Debate Intensifies in Puerto Rico Over Delay of Single-Use Plastic Ban

The impending ban on single-use plastics faces potential postponement in Puerto Rico, sparking a heated debate between environmentalists and business associations.

Debate Over Single-Use Plastics Intensifies in Puerto Rico

In Puerto Rico, the fate of single-use plastics has become contentious as businesses and environmental organizations engage in a heated debate. The central point of contention is the possible delay in enacting Law 51-2022, which aims to ban single-use plastic items like cups, plates, and utensils. This legislation, scheduled to take effect this summer, is now at risk of being postponed despite its environmental and public health implications.

The standoff intensified this January, pitting environmental groups against trade and restaurant associations. These business groups advocate for delaying the law’s implementation, citing governmental delays in publishing the necessary regulations.

Proposed Legislation to Extend Implementation Date

In response to the minimal progress made since the law’s passage two years ago, Senator Albert Torres proposed Bill 1374. This bill seeks to push the implementation date to July 1, 2026. Ingrid Vila, President of the environmental organization CAMBIO, expressed frustration in an interview with EFE. She pointed to the merchants’ lobbying for delay and the government agencies’ negligence in fulfilling their legal mandates.

CAMBIO, which coordinates the multisectoral initiative Generación Circular, strongly opposes the proposed postponement. Myrna Conty, another leading environmentalist, echoed these sentiments during a recent public hearing in the Senate. She criticized opponents of the ban for recycling the same excuses used two years ago and argued that there is still time to transition, as fines wouldn’t be imposed until six months after the law takes effect.

Vila stressed the critical situation in Puerto Rico, emphasizing the unsustainable nature of continuing to generate single-use plastics, which end up in legal or illegal landfills. The toxic materials from these plastics pose significant risks to public health and the environment.

Longstanding Neglect of Recycling Law

This potential delay in banning single-use plastics is compounded by the longstanding neglect of the 1992 Recycling Law (Law 70). Vila lamented that the law, which set a recycling target of 35% by 1996, has never been fully implemented, and its goals have been postponed multiple times.

During the Senate hearing, the Department of Natural and Environmental Resources (DRNA) acknowledged that the current recycling rate is just over 7%, and some landfills have reached the end of their lifespan. Despite having yet to finalize the regulations for the single-use plastic ban, the DRNA suggested a few months’ postponement might be reasonable for businesses to adapt but deemed a two-year delay unnecessary.

A recent DRNA report highlighted a 70% increase in discarded plastics on the island over the last 20 years, accounting for 17% of landfill waste as of 2023. Vila emphasized the dramatic rise in plastic usage in Puerto Rico, advocating for a break from the culture of consumption and waste.
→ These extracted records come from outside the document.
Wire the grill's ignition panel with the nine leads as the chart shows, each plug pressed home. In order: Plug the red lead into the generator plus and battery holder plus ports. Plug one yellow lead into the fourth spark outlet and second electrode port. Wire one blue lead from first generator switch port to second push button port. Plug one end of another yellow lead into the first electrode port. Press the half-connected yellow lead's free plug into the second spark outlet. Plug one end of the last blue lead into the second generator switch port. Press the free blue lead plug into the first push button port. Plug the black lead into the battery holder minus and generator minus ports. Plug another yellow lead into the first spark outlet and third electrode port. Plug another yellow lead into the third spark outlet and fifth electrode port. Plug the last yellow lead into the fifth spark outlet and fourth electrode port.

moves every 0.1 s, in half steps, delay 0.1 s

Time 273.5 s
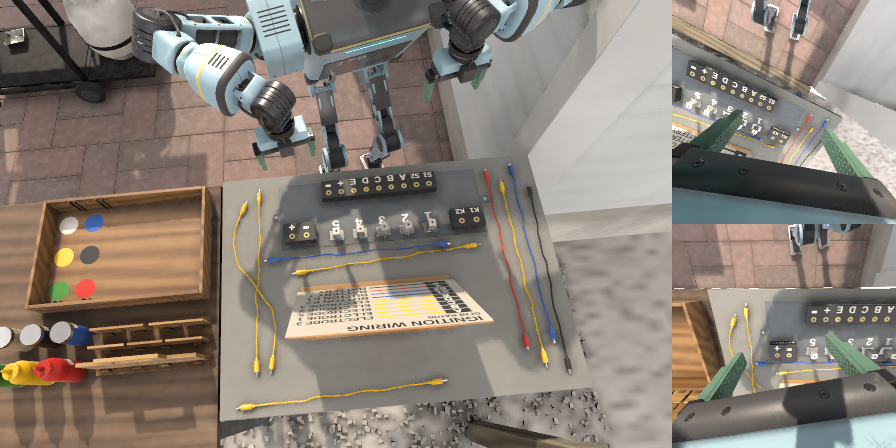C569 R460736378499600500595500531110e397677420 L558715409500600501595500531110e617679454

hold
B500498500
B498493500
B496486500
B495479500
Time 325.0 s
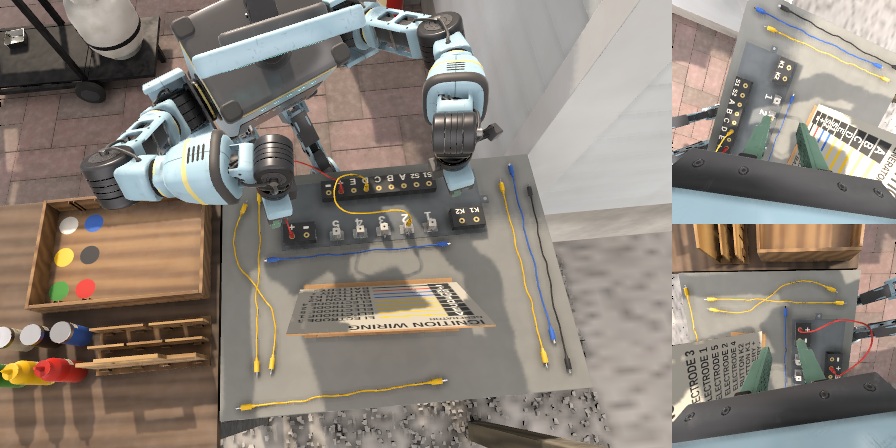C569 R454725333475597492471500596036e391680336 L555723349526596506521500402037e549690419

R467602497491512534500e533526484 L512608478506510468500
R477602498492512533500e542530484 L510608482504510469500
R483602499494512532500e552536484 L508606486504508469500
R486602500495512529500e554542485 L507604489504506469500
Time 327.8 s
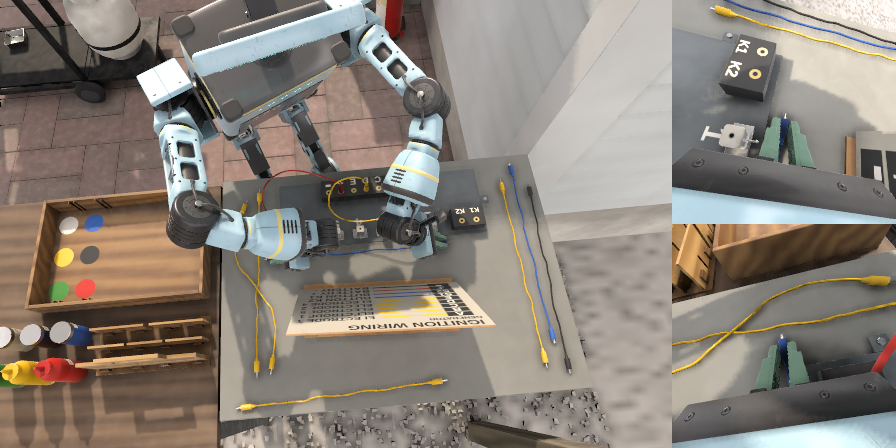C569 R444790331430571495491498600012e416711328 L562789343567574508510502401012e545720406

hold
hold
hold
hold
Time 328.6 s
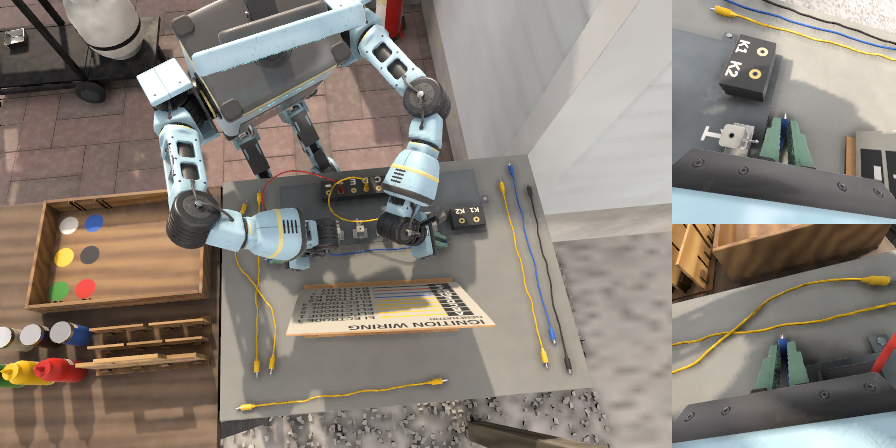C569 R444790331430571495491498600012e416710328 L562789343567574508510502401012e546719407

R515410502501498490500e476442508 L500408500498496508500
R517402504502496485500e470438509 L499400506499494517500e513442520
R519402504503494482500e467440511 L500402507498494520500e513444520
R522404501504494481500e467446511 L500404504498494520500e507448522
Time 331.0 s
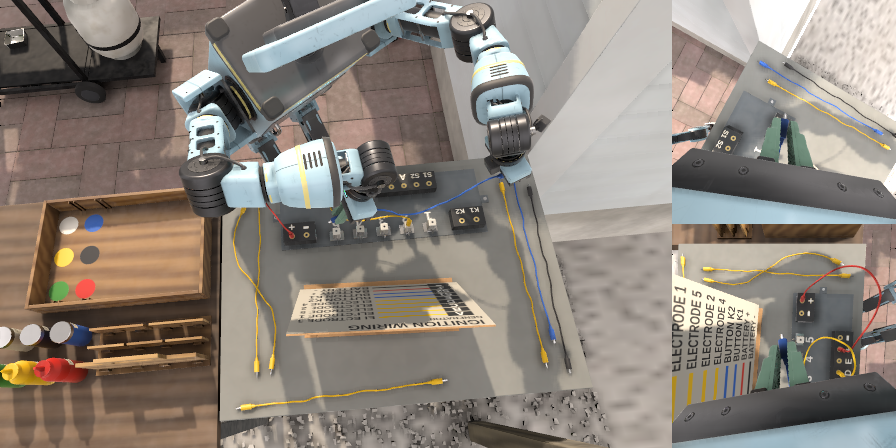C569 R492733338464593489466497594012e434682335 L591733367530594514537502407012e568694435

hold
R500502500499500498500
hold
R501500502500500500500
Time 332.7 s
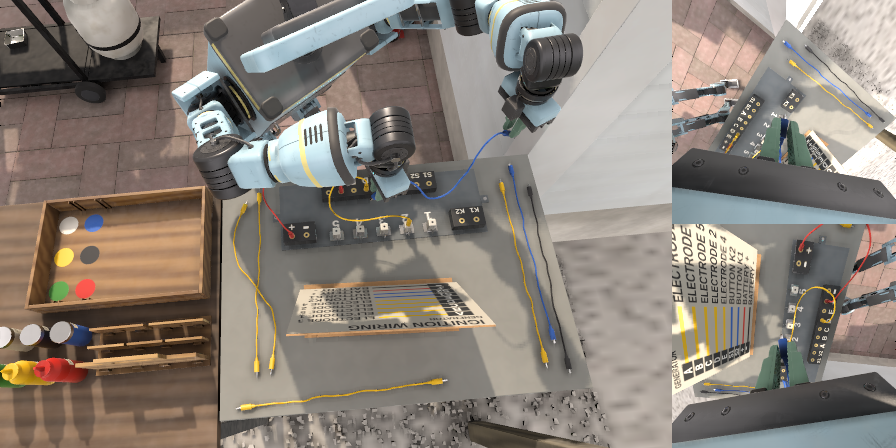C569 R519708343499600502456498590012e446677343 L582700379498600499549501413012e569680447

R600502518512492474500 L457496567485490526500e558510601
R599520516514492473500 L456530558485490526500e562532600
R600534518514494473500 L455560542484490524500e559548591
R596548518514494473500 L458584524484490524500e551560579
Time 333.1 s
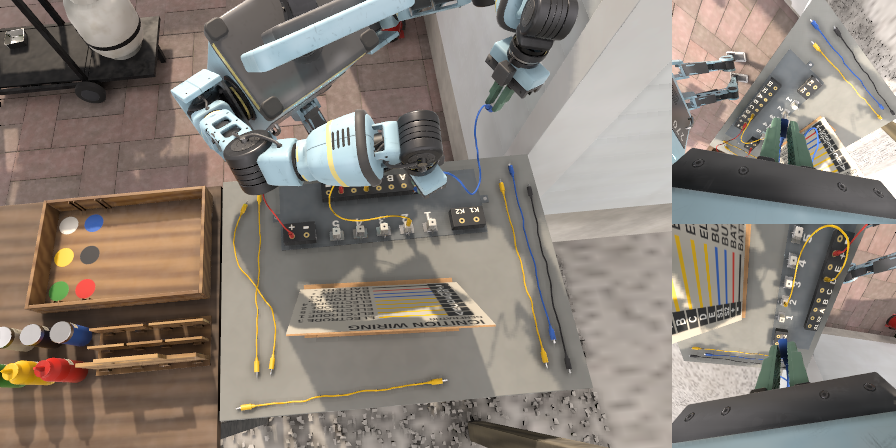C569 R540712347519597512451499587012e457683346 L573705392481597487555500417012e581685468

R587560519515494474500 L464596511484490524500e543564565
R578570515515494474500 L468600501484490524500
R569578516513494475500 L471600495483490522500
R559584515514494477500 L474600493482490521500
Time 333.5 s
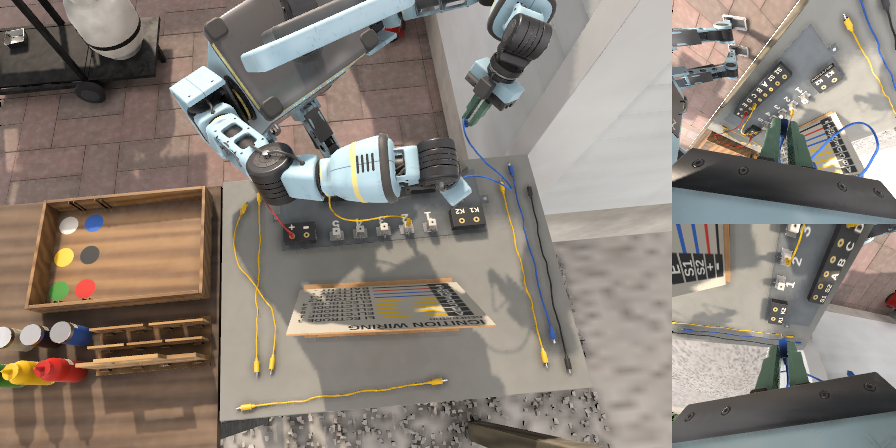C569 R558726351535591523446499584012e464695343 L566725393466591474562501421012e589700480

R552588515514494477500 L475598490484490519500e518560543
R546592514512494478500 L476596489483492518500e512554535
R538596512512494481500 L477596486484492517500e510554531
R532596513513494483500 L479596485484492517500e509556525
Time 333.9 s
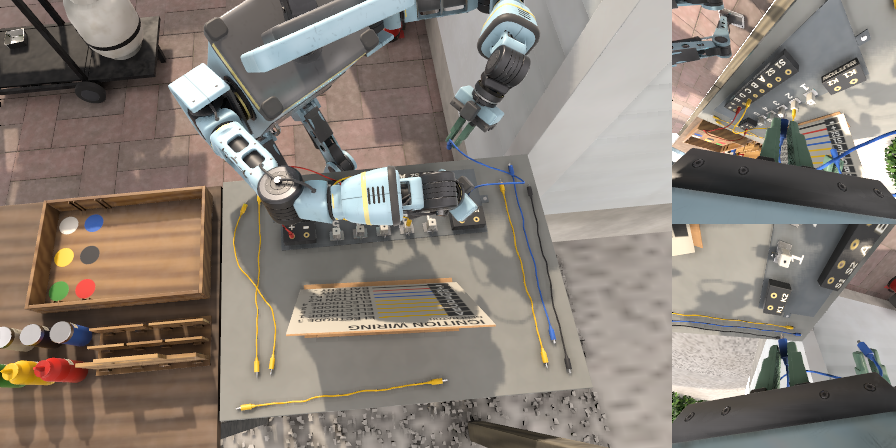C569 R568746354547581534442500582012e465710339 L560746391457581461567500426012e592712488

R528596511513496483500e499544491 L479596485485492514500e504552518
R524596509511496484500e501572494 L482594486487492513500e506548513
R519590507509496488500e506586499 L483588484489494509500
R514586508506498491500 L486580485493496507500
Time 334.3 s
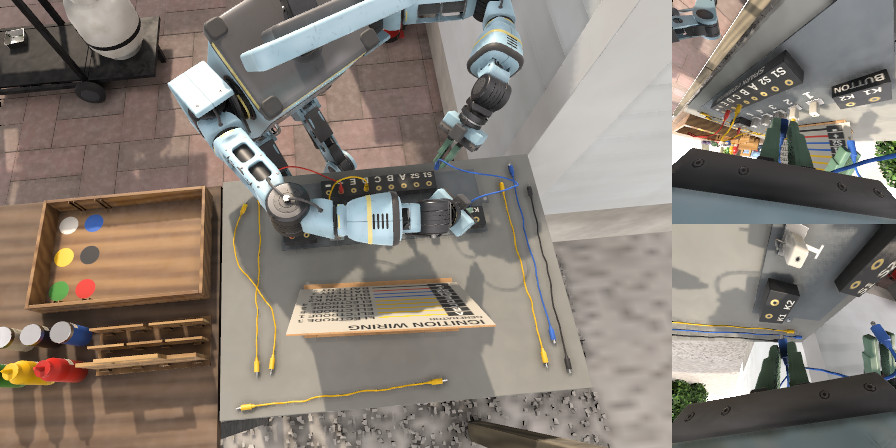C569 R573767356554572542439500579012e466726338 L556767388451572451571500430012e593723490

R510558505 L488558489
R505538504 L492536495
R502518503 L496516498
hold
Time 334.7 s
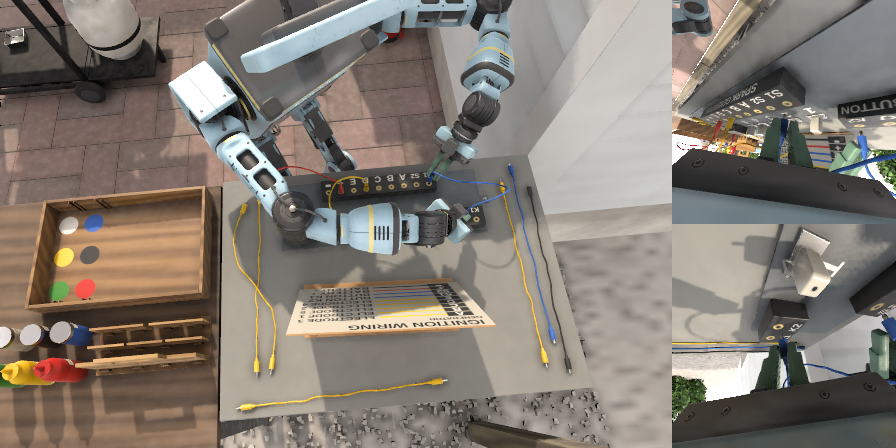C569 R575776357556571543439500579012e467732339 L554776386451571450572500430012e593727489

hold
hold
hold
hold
Conversely, Lymaris Otero, Executive Director of the Retail Trade Association (ACDET), argued that the delay is justified as the law lacks clarity on prohibited products. She pointed out the law’s vagueness and deficiencies, highlighting that businesses are confident about permissible inventory with precise regulations.

Impact on Health Industry and Financial Concerns

The ACDET Director noted that the law also impacts the health industry, as many medical products are packaged in single-use plastics. She called for a reasonable timeframe to transition, citing the island’s lack of manufacturing capabilities for alternative materials like biodegradable or compostable products.

Carlos Budet, President of the Puerto Rico Restaurant Association (ASORE), voiced concerns about the financial impact of discarding existing inventory. He warned that this would inevitably lead to price increases, urging a delay in the ban as businesses are unprepared for such a rapid transition.

Conty, however, firmly opposes any delay, insisting that businesses had ample time to prepare.

The debate in Puerto Rico reflects a more extensive global conversation about environmental responsibility and economic pragmatism. As the island grapples with this dilemma, the decisions will have lasting implications for the environment and the economy. The conversation underscores the challenges of implementing environmental policies in a way that balances the needs of various stakeholders, from local businesses to environmental advocates.

Also read: Dominican Republic Leads Americas in Anti-Corruption Efforts, Gains Recognition

As Puerto Rico navigates this complex issue, it becomes a microcosm of the worldwide struggle to reconcile economic interests with environmental sustainability. The outcome of this debate will impact the local ecosystem and economy and contribute to the global discourse on managing environmental change amidst economic realities.